CLOCK UNIT
Below is a snapshot of the clock unit designed in Lab1. It consists of a standard LogicWorks clock unit producing a high signal of 10 and a low signal of 240 units of time, extended into a chain of seven buffers each of delay 30. This way we can produce the proper pattern of subcycles as pictured in the time graph below.
GENERIC 12-BIT REGISTER (MAR)
The next item that needs to be constructed is a generic 12-bit register with a 3-state SEND line. While LogicWorks does not have a handy one, one can easily be constructed with the available pieces as follows:
This generic 12-bit register wears many hats, such as MAR (Memory Address Register) and PC (Program Counter). We need to create a system where during the clock's first subcycle (SC0) PC passes its contents to MAR. Up until this point, we do not need them to be different from each other. That is, we just need two 12-bit registers to pass information from one to the other via the 16-bit bus when the clock ticks. However, as the main program counter, the PC has to have some added functionality. We must add to it the ability to increment its information with each clock tick. Specifically, we want PC to increment its contents by 1 on the clock subcycle immediately following the passing of the information to the MAR, i.e. SC1, or the second subcycle.
To do this, we need to construct a PC+1 register. Obviously, it will be based on the generic 12-bit register (PC), but the functionality we need from the PC+1 means we have to add some pieces to it. Before we get to the point where we can offload the incrementing portion of this to the ALU (to be constructed much later), we can use something more basic to perform this for us. A full adder comes to mind. We can construct a full adder from several half-adders, as follows:
BASIC HALF-ADDER
COMBINING 12 HALF-ADDER DEVICES
We want the generic 12-bit register at the core of this PC+1 device to be able to send out its information (but only at our behest) as well as to loop its own information back to itself (incremented by 1). We therefore need to wire the output of the 12-bit to a 3-state buffer that holds it until we say SEND. Meanwhile, we split the output lines of the generic register to go to our full adder, which will take the 12 bits of information, add 1 to it, and send it back to the 12-bit register via some MUX devices.
Thus modified, the register can accept an ADD1 command.

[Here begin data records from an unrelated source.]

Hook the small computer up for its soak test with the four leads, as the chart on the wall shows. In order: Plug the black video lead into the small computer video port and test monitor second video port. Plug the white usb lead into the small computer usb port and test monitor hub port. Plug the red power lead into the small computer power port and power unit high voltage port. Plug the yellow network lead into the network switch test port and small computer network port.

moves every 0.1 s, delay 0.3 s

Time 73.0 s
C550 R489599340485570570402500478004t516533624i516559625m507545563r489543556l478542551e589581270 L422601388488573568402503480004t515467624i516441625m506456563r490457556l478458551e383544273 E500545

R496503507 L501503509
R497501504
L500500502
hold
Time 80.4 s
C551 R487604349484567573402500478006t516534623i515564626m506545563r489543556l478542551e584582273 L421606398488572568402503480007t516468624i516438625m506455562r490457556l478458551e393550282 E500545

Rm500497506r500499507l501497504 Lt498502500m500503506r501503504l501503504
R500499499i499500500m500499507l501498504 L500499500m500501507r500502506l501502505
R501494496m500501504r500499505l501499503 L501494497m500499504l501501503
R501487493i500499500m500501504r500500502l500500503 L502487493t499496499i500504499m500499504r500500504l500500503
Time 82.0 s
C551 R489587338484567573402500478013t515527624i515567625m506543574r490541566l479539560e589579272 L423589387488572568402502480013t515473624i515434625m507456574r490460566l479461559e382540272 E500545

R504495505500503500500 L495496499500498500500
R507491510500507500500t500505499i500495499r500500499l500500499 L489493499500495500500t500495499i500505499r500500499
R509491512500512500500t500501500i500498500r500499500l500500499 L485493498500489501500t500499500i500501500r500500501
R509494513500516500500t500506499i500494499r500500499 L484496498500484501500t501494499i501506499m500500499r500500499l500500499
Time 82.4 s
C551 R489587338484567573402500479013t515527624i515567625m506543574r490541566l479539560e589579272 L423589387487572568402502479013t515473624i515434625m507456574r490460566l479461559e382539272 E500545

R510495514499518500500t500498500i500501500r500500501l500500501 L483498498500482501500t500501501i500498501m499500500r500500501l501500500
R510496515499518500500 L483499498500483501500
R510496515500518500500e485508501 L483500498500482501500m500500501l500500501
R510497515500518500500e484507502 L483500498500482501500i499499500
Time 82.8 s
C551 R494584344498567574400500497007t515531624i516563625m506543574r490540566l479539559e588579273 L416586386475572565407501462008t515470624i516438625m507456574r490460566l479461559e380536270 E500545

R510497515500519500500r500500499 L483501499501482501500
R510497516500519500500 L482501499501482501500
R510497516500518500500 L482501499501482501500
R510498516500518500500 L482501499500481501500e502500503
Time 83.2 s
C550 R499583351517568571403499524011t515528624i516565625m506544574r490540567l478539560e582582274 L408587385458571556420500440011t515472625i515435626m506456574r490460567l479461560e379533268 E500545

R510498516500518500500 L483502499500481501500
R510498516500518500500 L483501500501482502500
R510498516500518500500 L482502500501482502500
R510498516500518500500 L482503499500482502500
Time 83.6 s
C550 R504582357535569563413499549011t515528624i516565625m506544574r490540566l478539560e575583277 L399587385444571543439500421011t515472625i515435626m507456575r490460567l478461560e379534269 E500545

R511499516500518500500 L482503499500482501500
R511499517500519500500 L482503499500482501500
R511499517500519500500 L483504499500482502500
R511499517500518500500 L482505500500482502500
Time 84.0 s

When the mysteriously named MUX_S0 line receives a signal, the internal 12-bit register is incremented by 1, as is the overall Program Counter device. We represent this as:
PC=PC+1
We will call this configuration of PC+1 and MAR (connected via a 16-bit bus) our SKELETAL PROCESSOR. (PC -> MAR will occur at subcycle 0.)
In order to upgrade our skeletal processor, we need to create a basic 16-bit register we will call IR, or Instruction Register:
Now we can create a PROM, or Programmable Read-Only Memory device. A PROM can be created and recreated to store a sequence of commands to be executed by the processor.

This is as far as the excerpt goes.